Try adding to the fstab options uid=#### with the #### replaced with the user id you are using. If you are using more users other options may be needed.

Edit: also check 'man mount.cifs' for other options.

[-] [email protected] 2 points 4 weeks ago

Could it be set with a gid and with write permissions for the group, therefore giving users in that group write access?

[-] RedWeasel 3 points 4 weeks ago

Yes, that should work as well.

[-] [email protected] 2 points 4 weeks ago
[-] [email protected] 1 points 4 weeks ago* (last edited 4 weeks ago)

That unfortunately didn't work, but I really do appreciate your response.

I just had to add an entry for my uid and then "forceuid", and it worked!

[-] [email protected] 6 points 4 weeks ago* (last edited 4 weeks ago)

To amplify RedWeasel’s very good answer, fstab runs as root and unless you specify otherwise, the share will mount with root as the owner on the local machine. From the perspective of the Samba server, it’s the Jellyfin user accessing the files, but on the local machine, but local permissions come into play as well. That’s why you can get at the files when you connect to the share from Dolphin in your KDE system—it’s your own user that’s mounting the share locally.

[-] [email protected] 4 points 4 weeks ago* (last edited 4 weeks ago)

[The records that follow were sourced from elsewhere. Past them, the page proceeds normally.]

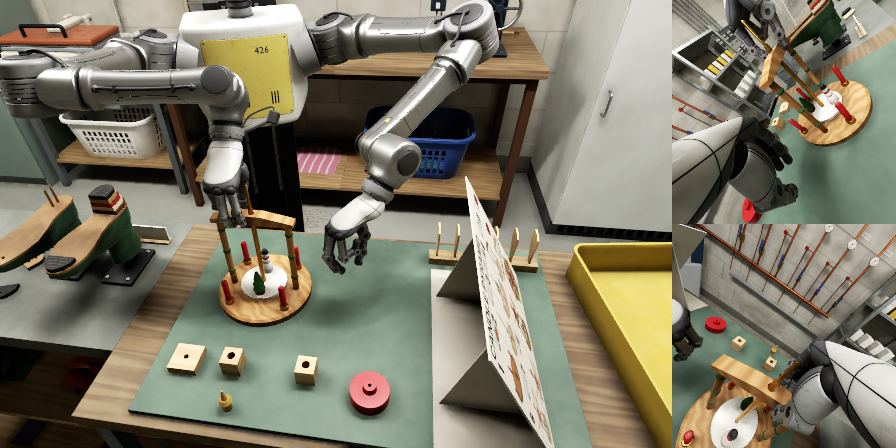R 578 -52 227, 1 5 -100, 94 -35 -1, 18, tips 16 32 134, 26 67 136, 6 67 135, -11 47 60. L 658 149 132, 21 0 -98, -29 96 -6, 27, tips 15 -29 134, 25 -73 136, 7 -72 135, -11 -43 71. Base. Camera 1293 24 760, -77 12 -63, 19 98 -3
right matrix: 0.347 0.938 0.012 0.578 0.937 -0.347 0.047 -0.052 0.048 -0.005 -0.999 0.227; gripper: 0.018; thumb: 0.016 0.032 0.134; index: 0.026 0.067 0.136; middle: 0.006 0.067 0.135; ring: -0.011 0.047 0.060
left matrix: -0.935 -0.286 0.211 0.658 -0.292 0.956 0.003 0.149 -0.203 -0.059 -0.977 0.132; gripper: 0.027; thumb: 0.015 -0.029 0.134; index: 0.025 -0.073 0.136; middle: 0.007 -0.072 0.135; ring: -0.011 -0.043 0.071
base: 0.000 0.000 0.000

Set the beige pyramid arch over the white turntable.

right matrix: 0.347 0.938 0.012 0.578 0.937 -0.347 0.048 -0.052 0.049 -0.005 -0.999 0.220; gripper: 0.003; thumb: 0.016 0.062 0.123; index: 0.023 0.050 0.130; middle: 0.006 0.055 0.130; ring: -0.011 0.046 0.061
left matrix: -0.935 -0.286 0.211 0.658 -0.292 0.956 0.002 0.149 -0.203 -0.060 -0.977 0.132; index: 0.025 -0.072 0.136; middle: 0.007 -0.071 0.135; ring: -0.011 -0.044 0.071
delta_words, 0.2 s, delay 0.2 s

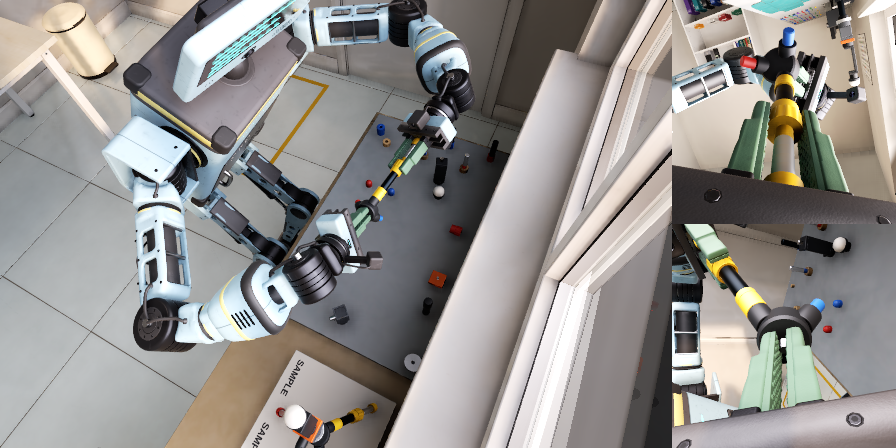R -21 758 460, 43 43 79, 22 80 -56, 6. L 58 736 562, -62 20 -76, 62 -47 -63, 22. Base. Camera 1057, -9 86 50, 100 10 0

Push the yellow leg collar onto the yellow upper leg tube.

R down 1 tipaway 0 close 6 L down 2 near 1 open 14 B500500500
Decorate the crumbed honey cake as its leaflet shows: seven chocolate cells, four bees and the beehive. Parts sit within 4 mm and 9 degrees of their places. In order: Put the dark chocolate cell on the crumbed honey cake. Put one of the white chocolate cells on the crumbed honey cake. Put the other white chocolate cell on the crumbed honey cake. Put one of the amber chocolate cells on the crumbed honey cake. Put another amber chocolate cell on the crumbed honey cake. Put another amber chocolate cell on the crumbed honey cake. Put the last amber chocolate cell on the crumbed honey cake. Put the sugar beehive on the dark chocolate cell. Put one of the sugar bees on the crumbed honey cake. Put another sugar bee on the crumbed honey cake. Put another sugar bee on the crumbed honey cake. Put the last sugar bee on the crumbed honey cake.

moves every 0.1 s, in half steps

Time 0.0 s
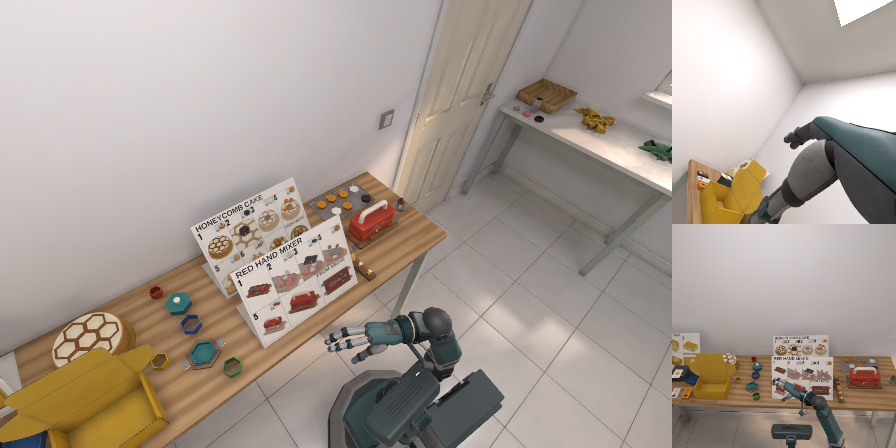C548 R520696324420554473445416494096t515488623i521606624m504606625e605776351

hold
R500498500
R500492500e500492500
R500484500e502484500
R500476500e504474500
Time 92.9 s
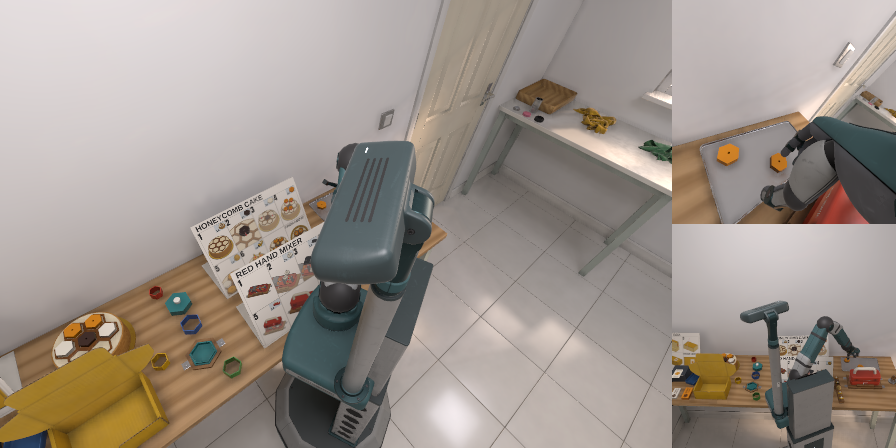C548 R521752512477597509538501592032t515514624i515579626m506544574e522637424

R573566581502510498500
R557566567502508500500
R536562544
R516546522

Here a post with similar question and an answer from two years ago where the OP claims that using uid= did not work : https://unix.stackexchange.com/questions/687764/mount-t-cifs-only-mounts-as-root-and-no-longer-honours-uid-and-gid

From that link the comment starting with this paragraph below may work :

It occurs to me that as (a) I'm the only one accessing this share and (b) mode changes are not written back to the CIFS filesystem anyway, it doesn't matter whether the mode is 777 or 755. Therefore, the following fixes the issue:

[-] [email protected] 3 points 4 weeks ago

That worked! Thank you very much!

[-] [email protected] 1 points 4 weeks ago

I think you should mount using gvfs or kiofuse and not fstab, to have user permissions?